After a few hours, messages appeared in my Event Log stating
"Printer HP Officejet Pro L7500 Series (redirected 1) was deleted,
and users will no longer be able to print to this printer." and
"Printer Fax (redirected 1/copy 1) was deleted, and users will no
longer be able to print to this printer." When I checked the
registry and printmanagement.msc, the printer and fax were gone.

Some of the posts I've read say the printer won't be removed
without user interaction, however, my Event Log makes me believe
differently. Some of the posts indicate the reason the install
fails is a permissions issue. I can believe that because of all of
the problems with "Access Denied" messages from Vista.

I'm posting to this group because some people from Microsoft reply,
whereas, no one from HP ever responds to any of the posts on their
forums or if HP people do respond, they never identify themselves.
If I was HP and had a solution, I would post it as a highlighted
link on my main web site based on the number of complaints in their
forums and the effect it must be having on their reputation.

As I've pointed out, I've tried all of the suggestions I can find
but have not found any that allow me to set up the printer on my
system. Does anyone have a solution to this problem?

Thanks,
Tom














  #10 (permalink)  
Old April 16th 08, 12:52 PM posted to microsoft.public.windows.vista.print_fax_scan
Tom Bean
external usenet poster
 
Posts: 10
Default Can't Install HP L7580 All-In-One

Alan,

Yes, the WIA service is configured to start automatically on both systems
and their dependencies are the same, Remote Procedure Call (RPC) and Shell
Hardware Detection.

Do you think getting WIA to respond before timing out is the solution?

Thanks,
Tom

"Alan Morris [MSFT]" wrote in message
...
I'm not a scanner guy. If it prints I'm happy. I assume you enabled the
WIA service to start automatically. Verify the service is configured the
same on the working and non working system. Check the dependency tab.

I'll forward the info to someone on the WIA team.

--
Alan Morris
Windows Printing Team
Search the Microsoft Knowledge Base he
http://support.microsoft.com/search/?adv=1

This posting is provided "AS IS" with no warranties, and confers no
rights.

"Tom Bean" wrote in message
...
Alan,

I checked my event log after getting the "HP Network Devices Support has
stopped working" message and one of the errors was:

"The machine-default permission settings do not grant Local Activation
permission for the COM Server application with CLSID
{10DA4F3C-CC99-4190-BE4D-58330754E882} to the user NT AUTHORITY\LOCAL
SERVICE SID (S-1-5-19) from address LocalHost (Using LRPC).
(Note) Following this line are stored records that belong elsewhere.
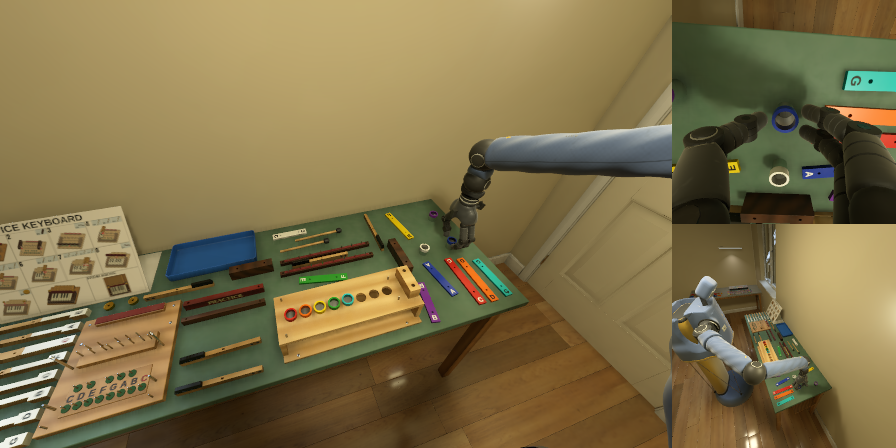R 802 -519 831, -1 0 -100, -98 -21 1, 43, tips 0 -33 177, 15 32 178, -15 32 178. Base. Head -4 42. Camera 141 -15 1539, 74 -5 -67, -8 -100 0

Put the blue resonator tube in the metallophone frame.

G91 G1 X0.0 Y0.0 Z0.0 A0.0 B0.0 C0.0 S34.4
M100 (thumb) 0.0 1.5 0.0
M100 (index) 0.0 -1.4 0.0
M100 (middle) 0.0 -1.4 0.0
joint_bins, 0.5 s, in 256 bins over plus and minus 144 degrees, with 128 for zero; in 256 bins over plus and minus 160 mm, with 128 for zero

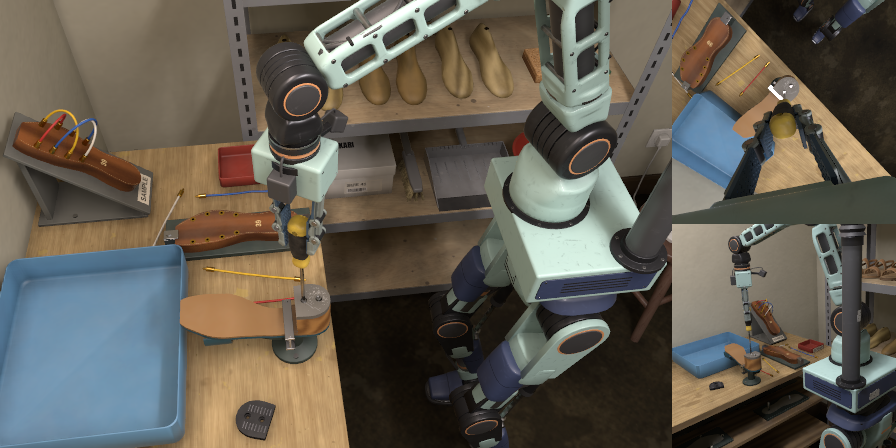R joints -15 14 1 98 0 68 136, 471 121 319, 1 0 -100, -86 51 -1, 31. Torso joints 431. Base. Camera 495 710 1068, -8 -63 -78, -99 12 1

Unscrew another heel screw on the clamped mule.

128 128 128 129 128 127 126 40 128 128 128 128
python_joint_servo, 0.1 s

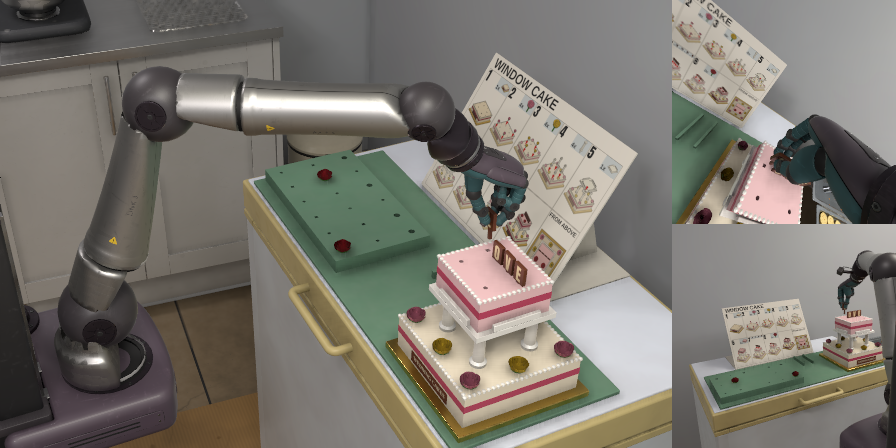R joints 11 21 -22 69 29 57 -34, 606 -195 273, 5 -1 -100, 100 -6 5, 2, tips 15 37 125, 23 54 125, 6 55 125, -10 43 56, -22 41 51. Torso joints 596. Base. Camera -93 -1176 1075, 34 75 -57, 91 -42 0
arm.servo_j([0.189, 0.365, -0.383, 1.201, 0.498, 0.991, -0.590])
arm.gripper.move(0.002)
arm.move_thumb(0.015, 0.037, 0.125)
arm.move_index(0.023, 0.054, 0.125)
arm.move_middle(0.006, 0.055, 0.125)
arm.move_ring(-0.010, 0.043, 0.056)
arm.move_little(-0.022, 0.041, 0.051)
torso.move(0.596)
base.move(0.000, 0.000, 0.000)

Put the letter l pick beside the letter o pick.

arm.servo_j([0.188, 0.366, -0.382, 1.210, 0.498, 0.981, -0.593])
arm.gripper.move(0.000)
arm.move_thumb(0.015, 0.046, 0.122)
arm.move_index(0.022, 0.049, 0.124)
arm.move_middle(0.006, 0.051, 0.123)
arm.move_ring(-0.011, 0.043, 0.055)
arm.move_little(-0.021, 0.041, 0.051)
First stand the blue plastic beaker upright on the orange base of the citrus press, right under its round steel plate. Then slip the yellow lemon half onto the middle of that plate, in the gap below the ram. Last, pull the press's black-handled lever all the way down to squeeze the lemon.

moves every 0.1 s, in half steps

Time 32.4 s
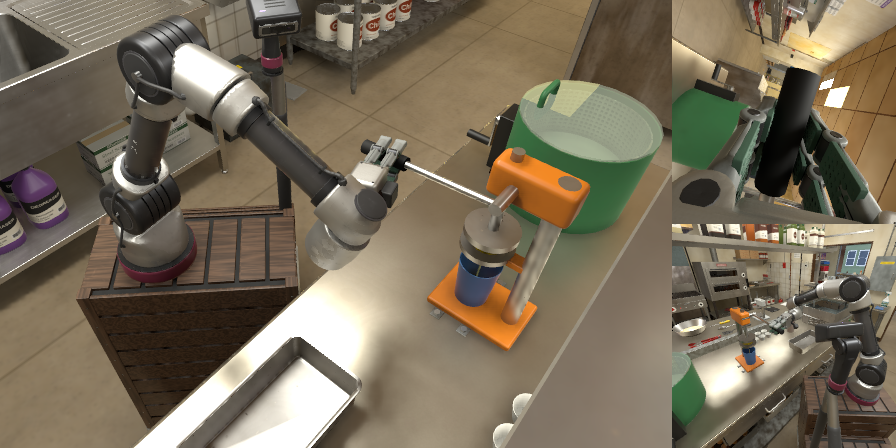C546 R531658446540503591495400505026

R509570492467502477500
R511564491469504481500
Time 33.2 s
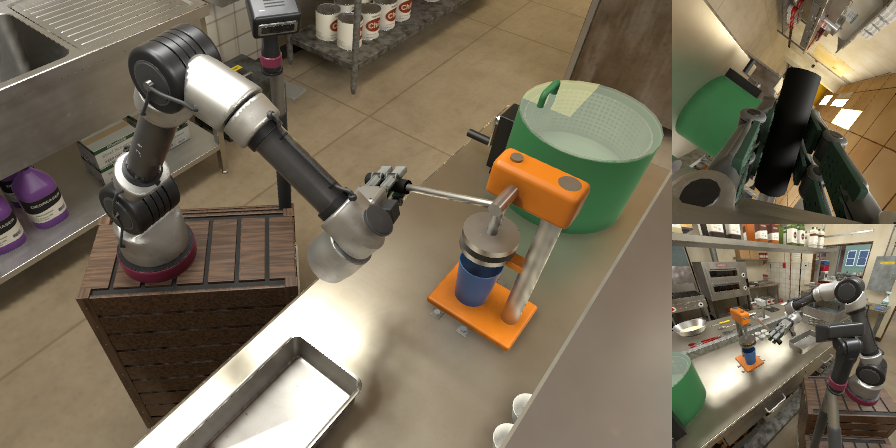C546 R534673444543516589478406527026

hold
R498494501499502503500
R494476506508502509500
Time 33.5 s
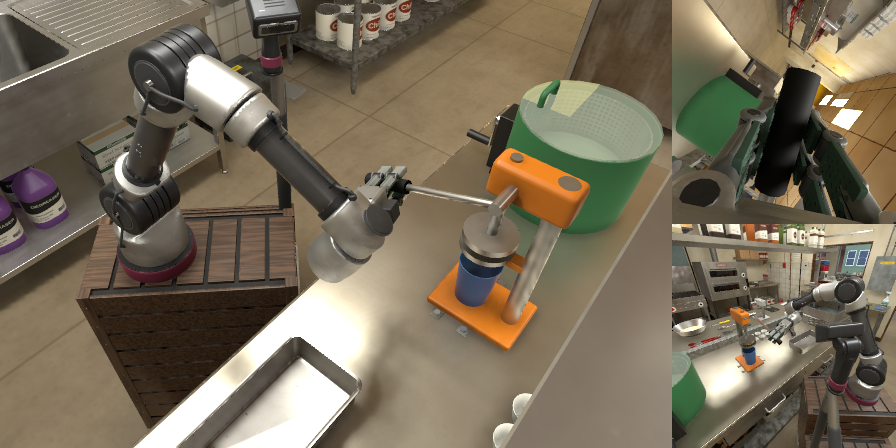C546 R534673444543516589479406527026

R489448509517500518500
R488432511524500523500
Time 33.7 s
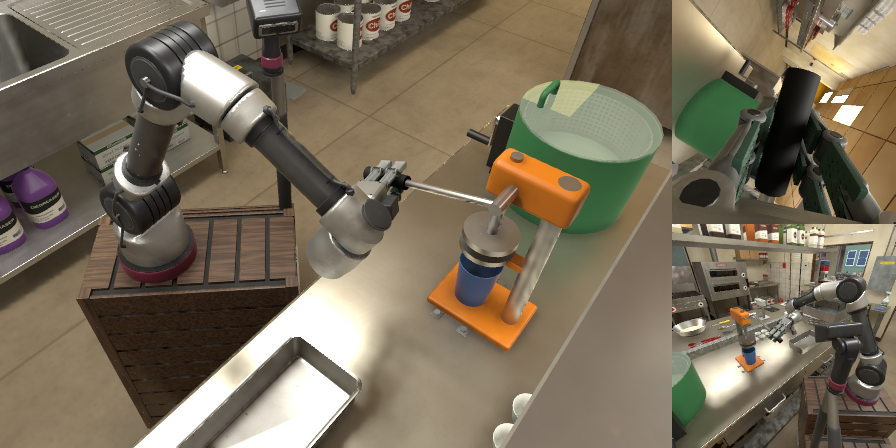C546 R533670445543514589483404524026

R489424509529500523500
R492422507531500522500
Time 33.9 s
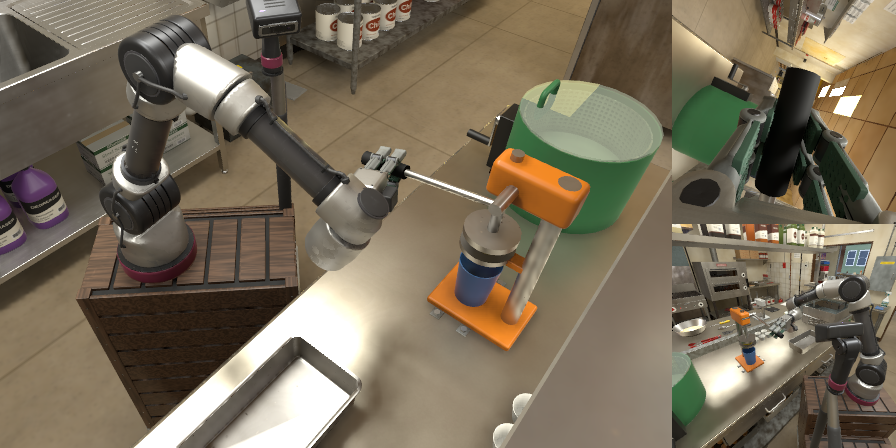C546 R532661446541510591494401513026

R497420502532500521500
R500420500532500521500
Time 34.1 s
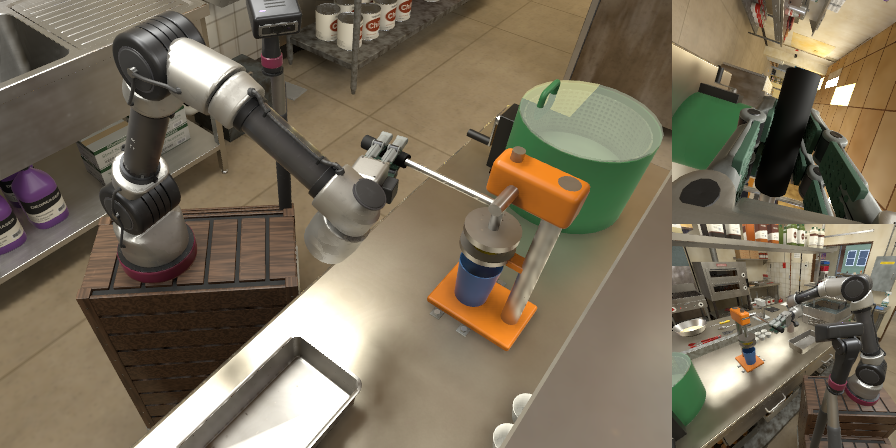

This security
permission can be modified using the Component Services administrative
tool."

I started Component Services and changed the default permissions to allow
Local Service launch permission then I tried the installation again.
After giving Local Service launch permission, I still got the "HP Network
Devices Support has stopped working" message but the event log showed the
following:

"A timeout (30000 milliseconds) was reached while waiting for a
transaction response from the stisvc service."

I researched stisvc and found it was the Windows Image Acquisition (WIA)
service. I have no clue why it is not responding or why the installation
needs to acquire an image but maybe if I solve this timeout problem, the
installation will complete. Do you have any suggestions about why WIA is
timing out?

The installation on my system now has the scanner installed. Device
Manager shows it installed on port 192.168.1.15,subnet:192.168.1.0/24,
but, Scanners and Cameras in Control Panel shows the port as AUTO, When
I test the scanner from Scanners and Cameras in Control Panel, it says
"Your imaging device successfully completed the diagnostic test."
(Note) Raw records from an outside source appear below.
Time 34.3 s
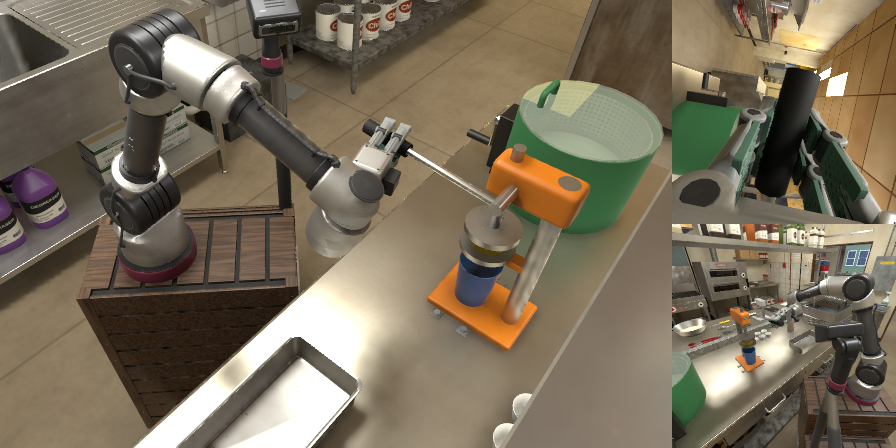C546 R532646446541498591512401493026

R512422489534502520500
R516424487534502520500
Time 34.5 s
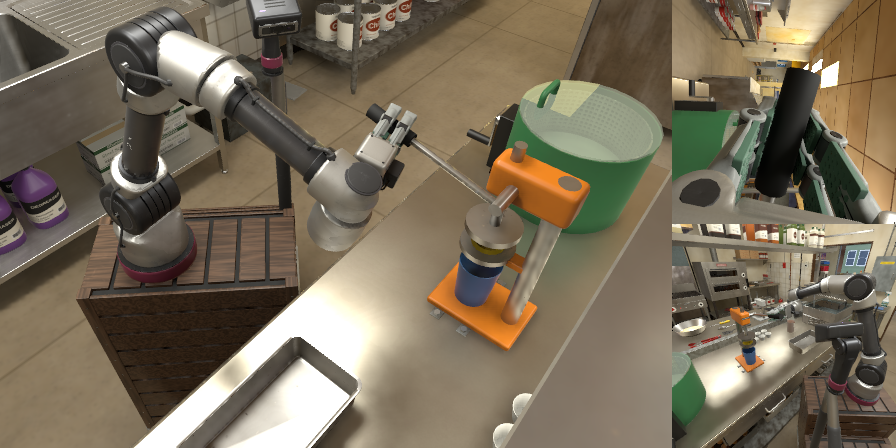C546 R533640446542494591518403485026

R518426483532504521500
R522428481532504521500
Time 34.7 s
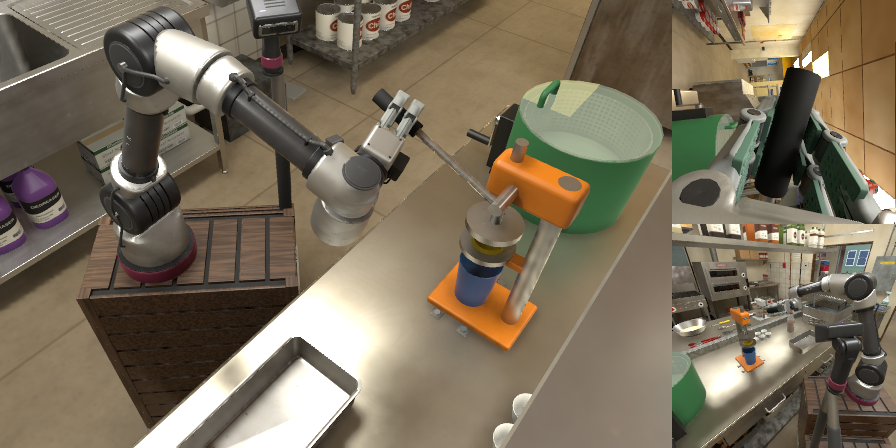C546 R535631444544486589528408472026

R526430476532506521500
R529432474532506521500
As I said before, I can install the printer using "Add printer..." in
Control Panel on TCP/IP port 192.168.1.15 and print test pages. I was
wondering about trying to install the printer and fax manually using "Add
printer..." to the same port as my working system, TCP/IP port on
192.168.1.15 named HP_192.168.1.15_MY7C3641Q0, to see if the HP
installation would complete.

Is there any difference in using the command line you sent to install the
printer and installing it via Control Panel "Add printer..."?
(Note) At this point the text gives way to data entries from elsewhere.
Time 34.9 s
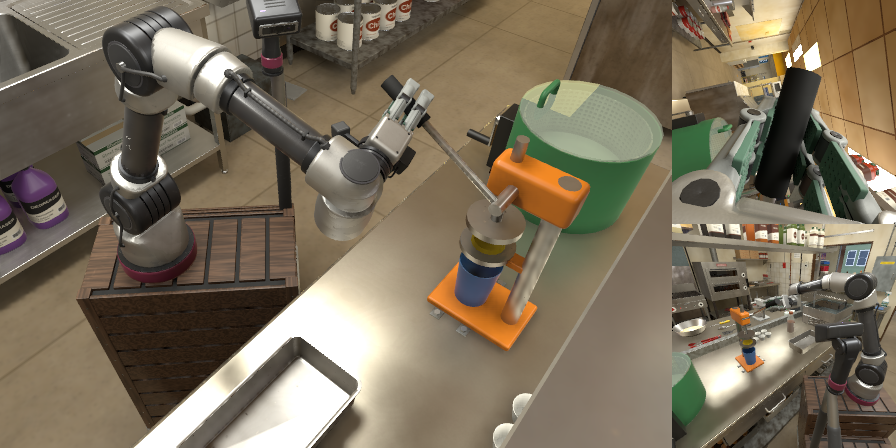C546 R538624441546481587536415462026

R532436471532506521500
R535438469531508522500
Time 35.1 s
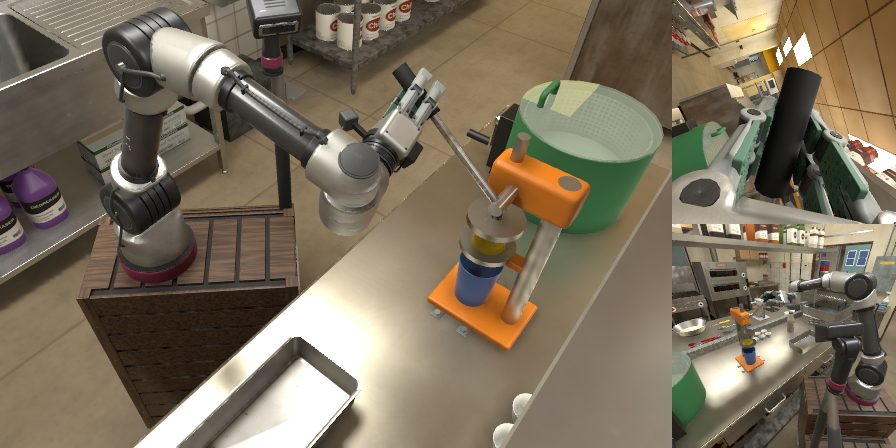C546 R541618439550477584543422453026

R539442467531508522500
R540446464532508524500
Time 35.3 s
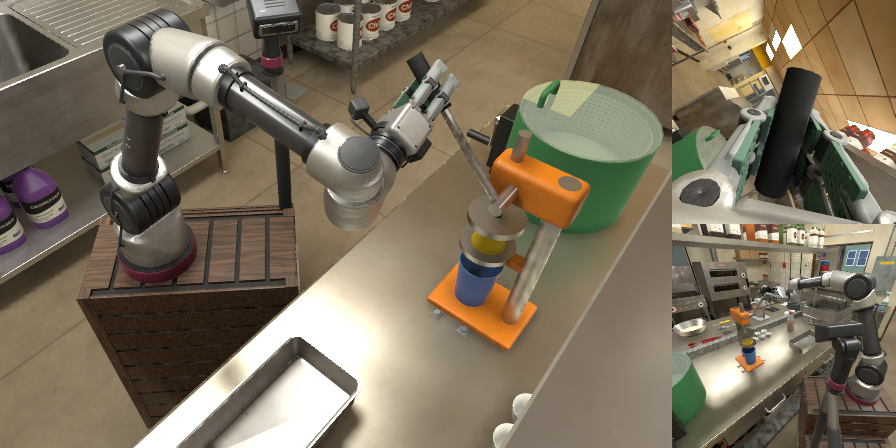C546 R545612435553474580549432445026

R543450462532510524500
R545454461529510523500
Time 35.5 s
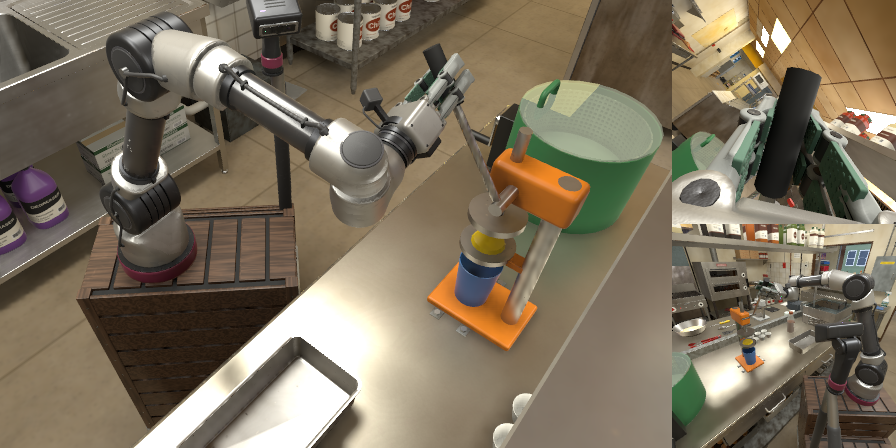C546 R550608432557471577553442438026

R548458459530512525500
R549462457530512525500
I can successfully ping the printer using its IP address, 192.168.1.15.
I don't know how to find the name of the network card but isn't pinging
the IP address the same thing?

I shared the printer on my working system and can connect to it from my
system and install the driver. Also, I am currently remoted into my
system and when I open Printers in Control Panel, I see both the printer
and fax installed as "Redirected" on ports TS003 and TS005 which you
indicated were terminal service ports. I don't understand why the
printer and fax are installed when I remote in but aren't found by the HP
installation package. Do you know why this happens?

Any suggestions about how I should proceed will be greatly appreciated.

Thanks,
Tom

"Alan Morris [MSFT]" wrote in message
...
rundll32 printui.dll,PrintUIEntry /ip

--
Alan Morris
Windows Printing Team
Search the Microsoft Knowledge Base he
http://support.microsoft.com/search/?adv=1

This posting is provided "AS IS" with no warranties, and confers no
rights.

"Alan Morris [MSFT]" wrote in message
...
I don't know why HP Network software is running. I don't think it's
required to print.


Can you ping the hostname of the printer network card? The default is
NPI??????, where ? represents a unique hex value.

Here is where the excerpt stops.